Floating point has its own precision issues. Often a carefully-executed 32-bit fixed-point filter has better quantization properties than one that uses 32-bit floating point, because 32-bit floating point has, of necessity, a mantissa less than that (IEEE-754 floating point gives you 24 bits of explicit mantissa, with an implied 25$^{th}$ bit, but there are other, rare or obsolete, schemes). Using 64-bit floating point drives the problem deeper into the mud, but it still may be a problem.

Even in analog circuits, this can still be an issue -- it's just that the noise sources aren't from quantization.

The definitive way to make such a choice is to analyze the filter for noise gain. Basically, model the quantization noise of the filter as noise injected at the point of quantization. To be strict you'd do this at each point where you multiply by a coefficient less than 1 for fixed-point, or each and every mathematical operation for floating point. It's probably enough to just inject said noise at the end of each biquad stage. Then look at how strongly the filter responds to this noise.

Do this for both topologies, and choose the one that works best.

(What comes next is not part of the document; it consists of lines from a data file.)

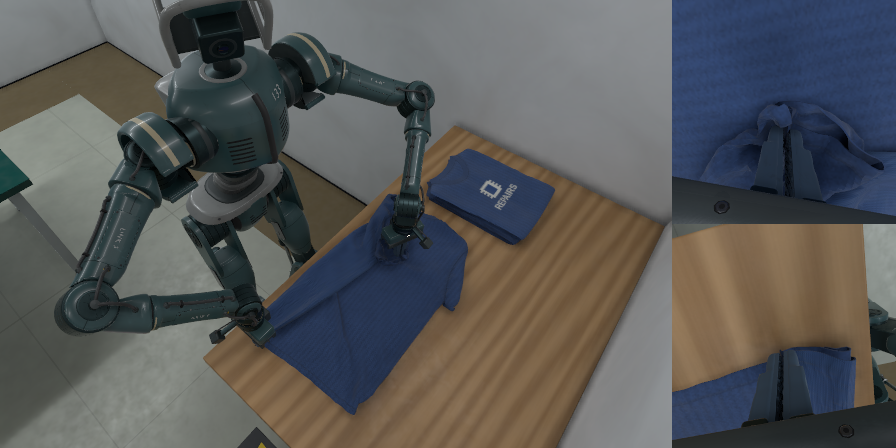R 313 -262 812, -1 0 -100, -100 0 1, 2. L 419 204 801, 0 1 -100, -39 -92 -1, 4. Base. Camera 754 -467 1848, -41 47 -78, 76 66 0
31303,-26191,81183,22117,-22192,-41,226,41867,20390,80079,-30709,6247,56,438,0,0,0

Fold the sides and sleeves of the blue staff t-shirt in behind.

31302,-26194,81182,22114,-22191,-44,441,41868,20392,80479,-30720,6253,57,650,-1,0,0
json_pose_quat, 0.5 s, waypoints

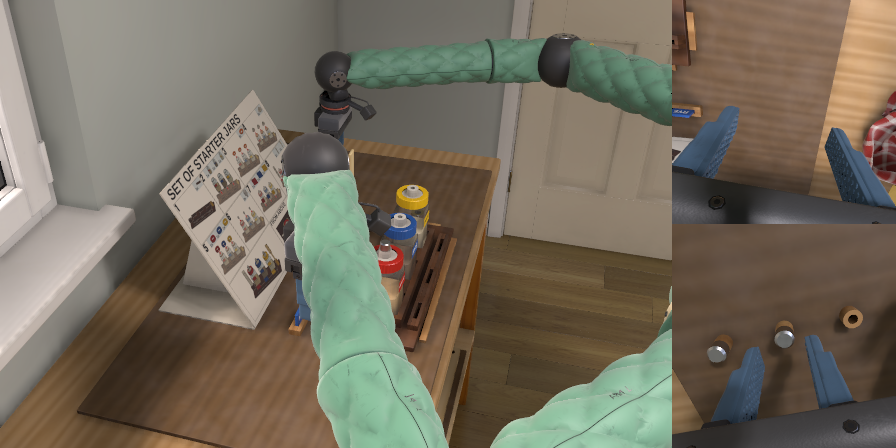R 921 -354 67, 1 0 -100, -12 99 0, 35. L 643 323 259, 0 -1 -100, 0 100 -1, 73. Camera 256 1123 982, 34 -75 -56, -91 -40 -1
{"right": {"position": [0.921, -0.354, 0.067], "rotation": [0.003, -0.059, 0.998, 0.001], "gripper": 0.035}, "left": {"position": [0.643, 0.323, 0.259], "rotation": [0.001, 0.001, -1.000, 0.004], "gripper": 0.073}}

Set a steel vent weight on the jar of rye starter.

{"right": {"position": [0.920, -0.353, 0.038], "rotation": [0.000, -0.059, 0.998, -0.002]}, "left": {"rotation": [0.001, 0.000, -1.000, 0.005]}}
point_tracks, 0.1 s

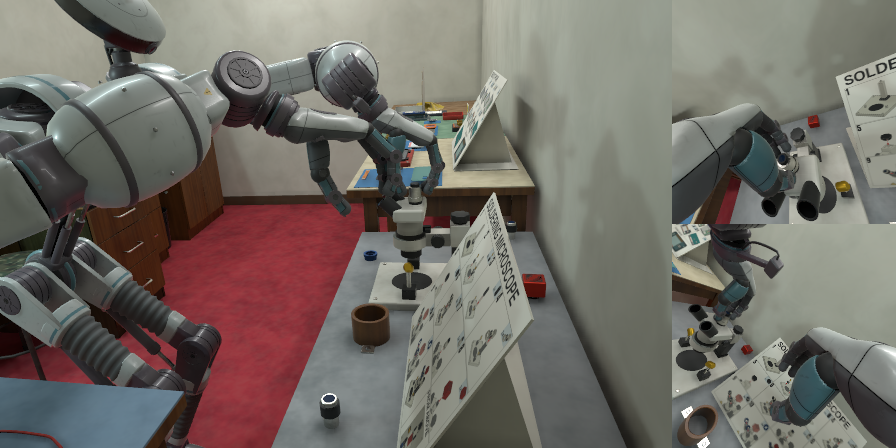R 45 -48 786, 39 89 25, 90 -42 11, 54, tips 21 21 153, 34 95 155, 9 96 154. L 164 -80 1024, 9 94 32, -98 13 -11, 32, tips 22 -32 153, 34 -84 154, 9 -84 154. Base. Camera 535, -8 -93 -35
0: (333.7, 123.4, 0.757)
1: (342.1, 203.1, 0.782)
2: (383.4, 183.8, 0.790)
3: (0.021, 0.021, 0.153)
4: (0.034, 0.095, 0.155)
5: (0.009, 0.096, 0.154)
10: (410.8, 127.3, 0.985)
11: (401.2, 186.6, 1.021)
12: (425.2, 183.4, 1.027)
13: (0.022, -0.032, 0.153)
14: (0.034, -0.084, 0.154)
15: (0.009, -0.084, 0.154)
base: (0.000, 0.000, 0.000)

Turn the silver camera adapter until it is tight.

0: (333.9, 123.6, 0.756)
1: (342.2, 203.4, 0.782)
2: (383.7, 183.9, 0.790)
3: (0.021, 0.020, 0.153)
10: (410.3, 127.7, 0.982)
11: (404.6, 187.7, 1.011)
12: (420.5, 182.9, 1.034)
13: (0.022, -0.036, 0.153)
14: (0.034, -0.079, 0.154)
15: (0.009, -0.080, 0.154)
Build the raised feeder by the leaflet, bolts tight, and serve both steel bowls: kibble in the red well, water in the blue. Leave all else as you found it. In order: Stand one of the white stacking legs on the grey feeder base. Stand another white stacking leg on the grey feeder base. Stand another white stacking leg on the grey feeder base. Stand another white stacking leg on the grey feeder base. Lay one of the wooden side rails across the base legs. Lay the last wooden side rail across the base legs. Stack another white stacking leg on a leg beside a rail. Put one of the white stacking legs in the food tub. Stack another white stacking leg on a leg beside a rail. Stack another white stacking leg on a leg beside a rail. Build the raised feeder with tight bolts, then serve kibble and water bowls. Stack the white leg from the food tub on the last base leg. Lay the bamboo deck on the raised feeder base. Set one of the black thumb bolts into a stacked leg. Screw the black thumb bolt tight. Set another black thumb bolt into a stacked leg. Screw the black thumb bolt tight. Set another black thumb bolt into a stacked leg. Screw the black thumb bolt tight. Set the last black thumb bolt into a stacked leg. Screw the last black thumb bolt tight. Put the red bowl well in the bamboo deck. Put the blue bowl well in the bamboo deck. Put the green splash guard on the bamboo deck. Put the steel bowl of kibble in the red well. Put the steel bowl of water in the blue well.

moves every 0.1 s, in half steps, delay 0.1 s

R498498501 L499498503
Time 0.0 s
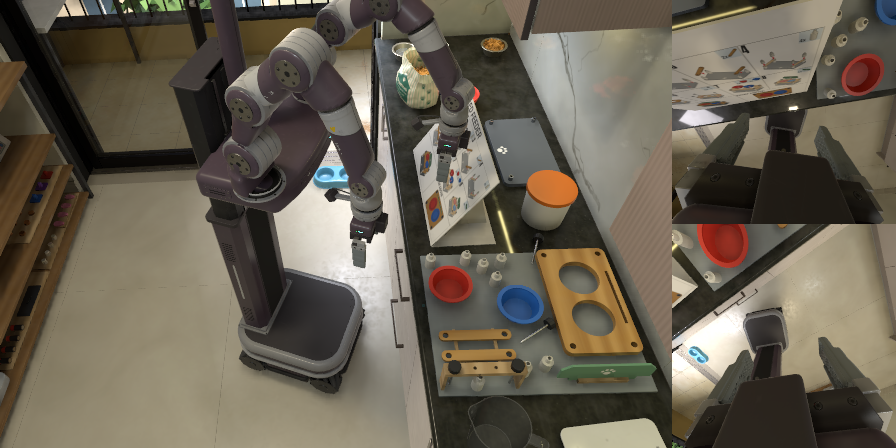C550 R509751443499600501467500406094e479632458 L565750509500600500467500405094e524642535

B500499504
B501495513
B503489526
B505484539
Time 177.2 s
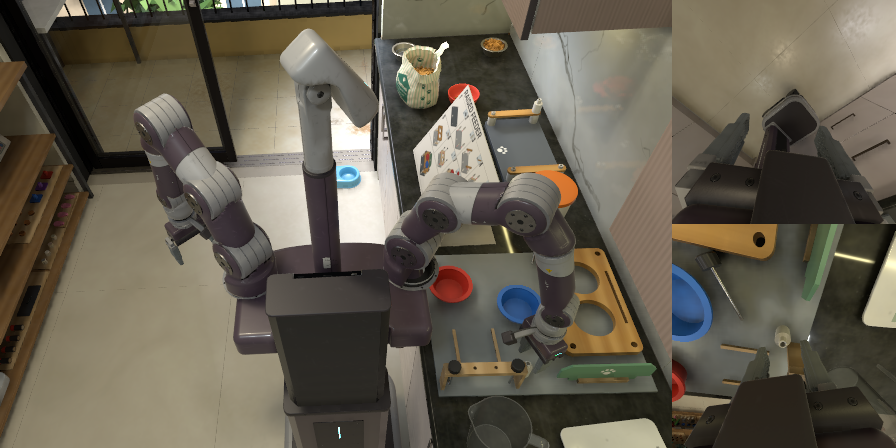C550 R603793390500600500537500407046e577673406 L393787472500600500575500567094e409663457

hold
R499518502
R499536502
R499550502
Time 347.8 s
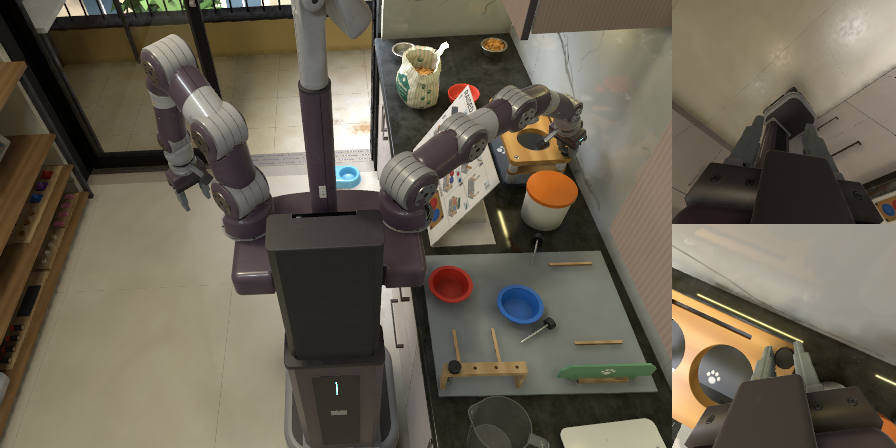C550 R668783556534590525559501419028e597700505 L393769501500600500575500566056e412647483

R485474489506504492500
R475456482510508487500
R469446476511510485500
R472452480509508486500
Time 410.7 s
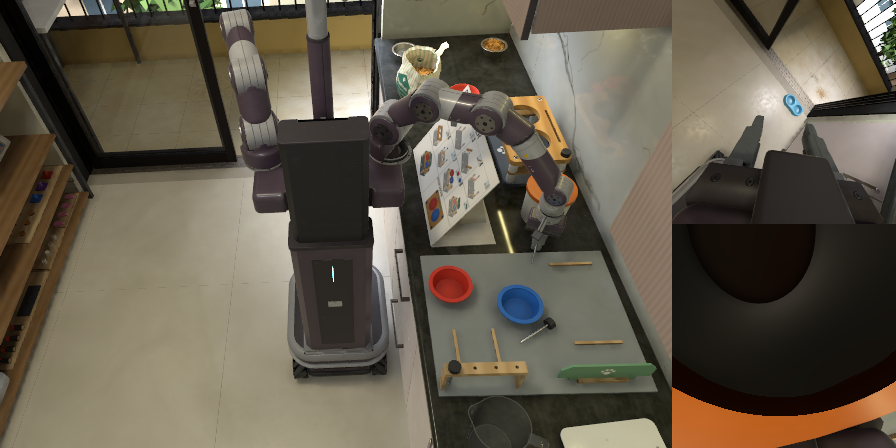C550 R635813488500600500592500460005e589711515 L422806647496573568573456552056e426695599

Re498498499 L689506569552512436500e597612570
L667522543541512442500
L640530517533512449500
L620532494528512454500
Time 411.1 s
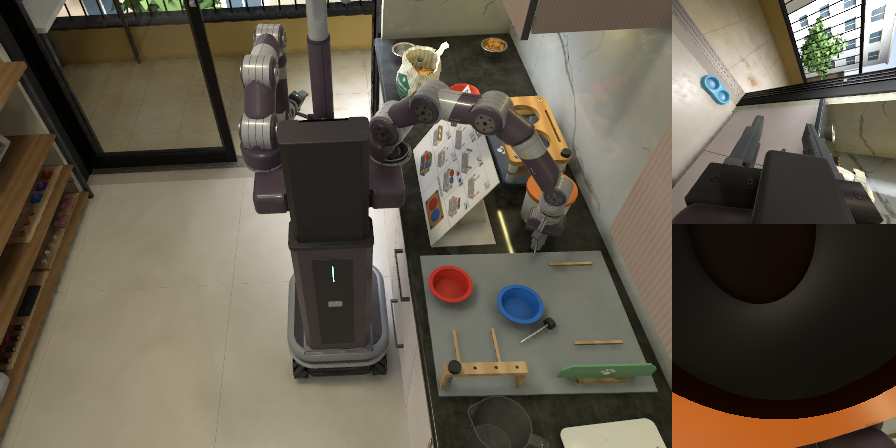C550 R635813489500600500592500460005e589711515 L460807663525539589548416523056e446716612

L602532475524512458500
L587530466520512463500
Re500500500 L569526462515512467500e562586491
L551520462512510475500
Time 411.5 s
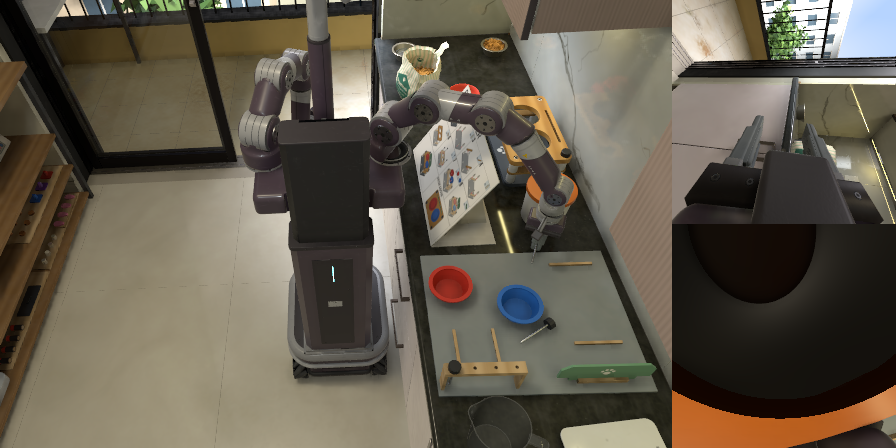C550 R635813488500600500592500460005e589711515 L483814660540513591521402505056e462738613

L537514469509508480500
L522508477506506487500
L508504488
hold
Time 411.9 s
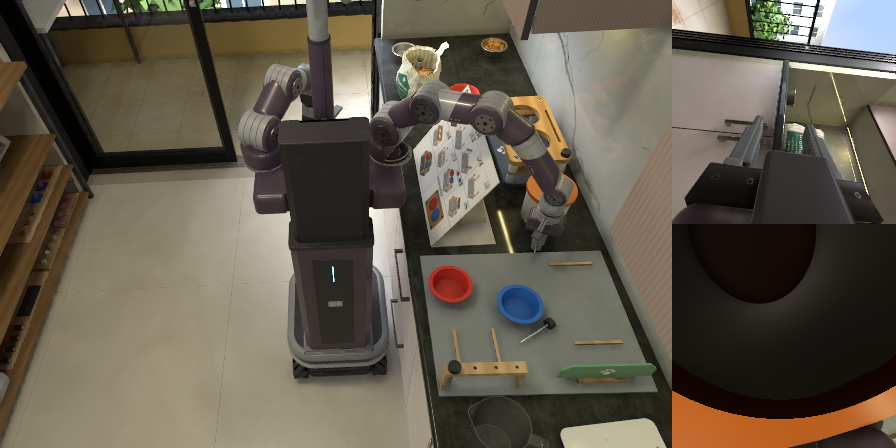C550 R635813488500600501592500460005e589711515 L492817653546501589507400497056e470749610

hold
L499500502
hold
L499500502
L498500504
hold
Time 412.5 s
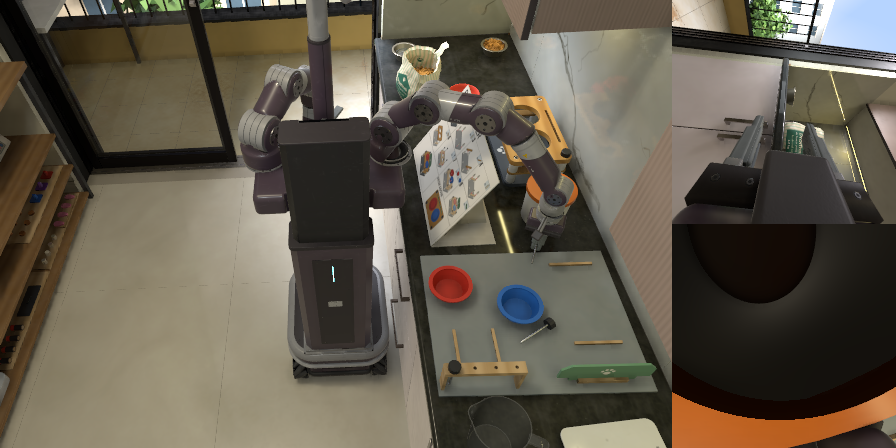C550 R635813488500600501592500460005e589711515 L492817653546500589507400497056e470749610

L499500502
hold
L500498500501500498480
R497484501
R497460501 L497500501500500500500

Intuitively, if you're building a filter where the passbands of the elements tend to overlap, then running them in series is probably best. If you're designing a filter that passes two distinct frequency bands and blocks the middle, then a series filter arrangement would need tons of gain in each section to punch through the other filter's stop band, while a parallel arrangement could almost (or exactly) be realized by just designing the filters independently and adding their results.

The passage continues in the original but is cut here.